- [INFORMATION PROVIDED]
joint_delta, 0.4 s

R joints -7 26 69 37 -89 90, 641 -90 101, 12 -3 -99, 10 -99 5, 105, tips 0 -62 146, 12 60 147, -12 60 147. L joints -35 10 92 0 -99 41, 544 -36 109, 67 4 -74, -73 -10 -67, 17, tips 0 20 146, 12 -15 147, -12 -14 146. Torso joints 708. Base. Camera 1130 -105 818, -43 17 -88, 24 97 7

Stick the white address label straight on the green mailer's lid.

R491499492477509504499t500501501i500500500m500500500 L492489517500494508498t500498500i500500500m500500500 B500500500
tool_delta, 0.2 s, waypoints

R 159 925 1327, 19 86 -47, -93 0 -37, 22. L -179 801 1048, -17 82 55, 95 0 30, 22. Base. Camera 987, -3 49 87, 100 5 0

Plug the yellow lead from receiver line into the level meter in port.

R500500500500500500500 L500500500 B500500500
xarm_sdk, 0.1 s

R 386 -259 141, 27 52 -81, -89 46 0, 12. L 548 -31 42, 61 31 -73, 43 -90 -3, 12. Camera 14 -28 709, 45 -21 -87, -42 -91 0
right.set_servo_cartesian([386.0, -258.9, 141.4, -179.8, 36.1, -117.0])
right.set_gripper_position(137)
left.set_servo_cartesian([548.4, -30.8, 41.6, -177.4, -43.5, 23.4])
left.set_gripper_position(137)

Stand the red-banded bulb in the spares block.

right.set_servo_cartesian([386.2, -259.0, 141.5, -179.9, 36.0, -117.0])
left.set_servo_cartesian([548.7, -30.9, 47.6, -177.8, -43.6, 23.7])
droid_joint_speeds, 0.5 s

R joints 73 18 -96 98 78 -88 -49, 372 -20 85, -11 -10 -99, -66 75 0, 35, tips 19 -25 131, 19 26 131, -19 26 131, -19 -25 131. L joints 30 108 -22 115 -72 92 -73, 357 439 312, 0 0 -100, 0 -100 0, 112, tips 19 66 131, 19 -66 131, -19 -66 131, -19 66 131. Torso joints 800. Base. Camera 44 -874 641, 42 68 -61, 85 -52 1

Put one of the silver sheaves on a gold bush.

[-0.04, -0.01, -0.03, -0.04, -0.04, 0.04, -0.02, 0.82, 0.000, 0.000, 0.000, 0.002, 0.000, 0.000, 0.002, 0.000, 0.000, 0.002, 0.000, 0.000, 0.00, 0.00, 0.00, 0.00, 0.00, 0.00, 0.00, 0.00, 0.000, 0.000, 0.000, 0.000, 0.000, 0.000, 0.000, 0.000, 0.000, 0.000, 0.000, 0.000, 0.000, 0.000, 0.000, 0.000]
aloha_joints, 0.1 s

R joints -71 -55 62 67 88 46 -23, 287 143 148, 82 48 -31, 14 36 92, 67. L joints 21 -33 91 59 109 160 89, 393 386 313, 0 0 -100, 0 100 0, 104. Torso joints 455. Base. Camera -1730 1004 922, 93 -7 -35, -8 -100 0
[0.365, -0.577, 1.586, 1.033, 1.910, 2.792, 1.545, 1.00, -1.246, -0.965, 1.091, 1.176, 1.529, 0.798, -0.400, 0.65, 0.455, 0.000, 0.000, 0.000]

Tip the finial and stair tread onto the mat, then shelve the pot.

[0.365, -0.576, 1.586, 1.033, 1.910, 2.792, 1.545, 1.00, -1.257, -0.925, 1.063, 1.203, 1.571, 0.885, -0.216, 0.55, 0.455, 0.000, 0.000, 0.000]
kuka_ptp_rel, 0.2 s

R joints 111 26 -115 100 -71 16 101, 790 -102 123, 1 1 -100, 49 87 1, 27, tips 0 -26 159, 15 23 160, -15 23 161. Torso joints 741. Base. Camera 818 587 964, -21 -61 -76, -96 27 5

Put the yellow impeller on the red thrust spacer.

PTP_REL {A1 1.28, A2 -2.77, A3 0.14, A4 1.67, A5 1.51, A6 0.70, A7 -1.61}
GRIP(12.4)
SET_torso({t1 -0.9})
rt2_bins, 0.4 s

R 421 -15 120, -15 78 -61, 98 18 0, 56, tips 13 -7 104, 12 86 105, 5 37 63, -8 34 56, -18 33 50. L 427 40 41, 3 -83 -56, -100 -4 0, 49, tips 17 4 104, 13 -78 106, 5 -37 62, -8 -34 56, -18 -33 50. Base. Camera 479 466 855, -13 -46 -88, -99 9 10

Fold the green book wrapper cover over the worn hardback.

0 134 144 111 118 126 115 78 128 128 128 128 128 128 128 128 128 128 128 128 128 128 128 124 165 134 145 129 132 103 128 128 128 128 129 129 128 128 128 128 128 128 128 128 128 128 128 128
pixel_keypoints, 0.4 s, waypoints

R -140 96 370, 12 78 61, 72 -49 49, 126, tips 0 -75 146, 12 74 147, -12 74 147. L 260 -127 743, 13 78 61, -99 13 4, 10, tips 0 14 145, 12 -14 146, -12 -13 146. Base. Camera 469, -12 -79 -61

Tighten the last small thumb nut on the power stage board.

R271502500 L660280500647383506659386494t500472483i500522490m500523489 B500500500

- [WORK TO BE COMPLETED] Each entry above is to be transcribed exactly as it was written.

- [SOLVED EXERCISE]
joint_delta, 0.4 s

R joints -7 26 69 37 -89 90, 641 -90 101, 12 -3 -99, 10 -99 5, 105, tips 0 -62 146, 12 60 147, -12 60 147. L joints -35 10 92 0 -99 41, 544 -36 109, 67 4 -74, -73 -10 -67, 17, tips 0 20 146, 12 -15 147, -12 -14 146. Torso joints 708. Base. Camera 1130 -105 818, -43 17 -88, 24 97 7

Stick the white address label straight on the green mailer's lid.

R491499492477509504499t500501501i500500500m500500500 L492489517500494508498t500498500i500500500m500500500 B500500500
tool_delta, 0.2 s, waypoints

R 159 925 1327, 19 86 -47, -93 0 -37, 22. L -179 801 1048, -17 82 55, 95 0 30, 22. Base. Camera 987, -3 49 87, 100 5 0

Plug the yellow lead from receiver line into the level meter in port.

R500500500500500500500 L500500500 B500500500
xarm_sdk, 0.1 s

R 386 -259 141, 27 52 -81, -89 46 0, 12. L 548 -31 42, 61 31 -73, 43 -90 -3, 12. Camera 14 -28 709, 45 -21 -87, -42 -91 0
right.set_servo_cartesian([386.0, -258.9, 141.4, -179.8, 36.1, -117.0])
right.set_gripper_position(137)
left.set_servo_cartesian([548.4, -30.8, 41.6, -177.4, -43.5, 23.4])
left.set_gripper_position(137)

Stand the red-banded bulb in the spares block.

right.set_servo_cartesian([386.2, -259.0, 141.5, -179.9, 36.0, -117.0])
left.set_servo_cartesian([548.7, -30.9, 47.6, -177.8, -43.6, 23.7])
droid_joint_speeds, 0.5 s

R joints 73 18 -96 98 78 -88 -49, 372 -20 85, -11 -10 -99, -66 75 0, 35, tips 19 -25 131, 19 26 131, -19 26 131, -19 -25 131. L joints 30 108 -22 115 -72 92 -73, 357 439 312, 0 0 -100, 0 -100 0, 112, tips 19 66 131, 19 -66 131, -19 -66 131, -19 66 131. Torso joints 800. Base. Camera 44 -874 641, 42 68 -61, 85 -52 1

Put one of the silver sheaves on a gold bush.

[-0.04, -0.01, -0.03, -0.04, -0.04, 0.04, -0.02, 0.82, 0.000, 0.000, 0.000, 0.002, 0.000, 0.000, 0.002, 0.000, 0.000, 0.002, 0.000, 0.000, 0.00, 0.00, 0.00, 0.00, 0.00, 0.00, 0.00, 0.00, 0.000, 0.000, 0.000, 0.000, 0.000, 0.000, 0.000, 0.000, 0.000, 0.000, 0.000, 0.000, 0.000, 0.000, 0.000, 0.000]
aloha_joints, 0.1 s

R joints -71 -55 62 67 88 46 -23, 287 143 148, 82 48 -31, 14 36 92, 67. L joints 21 -33 91 59 109 160 89, 393 386 313, 0 0 -100, 0 100 0, 104. Torso joints 455. Base. Camera -1730 1004 922, 93 -7 -35, -8 -100 0
[0.365, -0.577, 1.586, 1.033, 1.910, 2.792, 1.545, 1.00, -1.246, -0.965, 1.091, 1.176, 1.529, 0.798, -0.400, 0.65, 0.455, 0.000, 0.000, 0.000]

Tip the finial and stair tread onto the mat, then shelve the pot.

[0.365, -0.576, 1.586, 1.033, 1.910, 2.792, 1.545, 1.00, -1.257, -0.925, 1.063, 1.203, 1.571, 0.885, -0.216, 0.55, 0.455, 0.000, 0.000, 0.000]
kuka_ptp_rel, 0.2 s

R joints 111 26 -115 100 -71 16 101, 790 -102 123, 1 1 -100, 49 87 1, 27, tips 0 -26 159, 15 23 160, -15 23 161. Torso joints 741. Base. Camera 818 587 964, -21 -61 -76, -96 27 5

Put the yellow impeller on the red thrust spacer.

PTP_REL {A1 1.28, A2 -2.77, A3 0.14, A4 1.67, A5 1.51, A6 0.70, A7 -1.61}
GRIP(12.4)
SET_torso({t1 -0.9})
rt2_bins, 0.4 s

R 421 -15 120, -15 78 -61, 98 18 0, 56, tips 13 -7 104, 12 86 105, 5 37 63, -8 34 56, -18 33 50. L 427 40 41, 3 -83 -56, -100 -4 0, 49, tips 17 4 104, 13 -78 106, 5 -37 62, -8 -34 56, -18 -33 50. Base. Camera 479 466 855, -13 -46 -88, -99 9 10

Fold the green book wrapper cover over the worn hardback.

0 134 144 111 118 126 115 78 128 128 128 128 128 128 128 128 128 128 128 128 128 128 128 124 165 134 145 129 132 103 128 128 128 128 129 129 128 128 128 128 128 128 128 128 128 128 128 128
pixel_keypoints, 0.4 s, waypoints

R -140 96 370, 12 78 61, 72 -49 49, 126, tips 0 -75 146, 12 74 147, -12 74 147. L 260 -127 743, 13 78 61, -99 13 4, 10, tips 0 14 145, 12 -14 146, -12 -13 146. Base. Camera 469, -12 -79 -61

Tighten the last small thumb nut on the power stage board.

R271502500 L660280500647383506659386494t500472483i500522490m500523489 B500500500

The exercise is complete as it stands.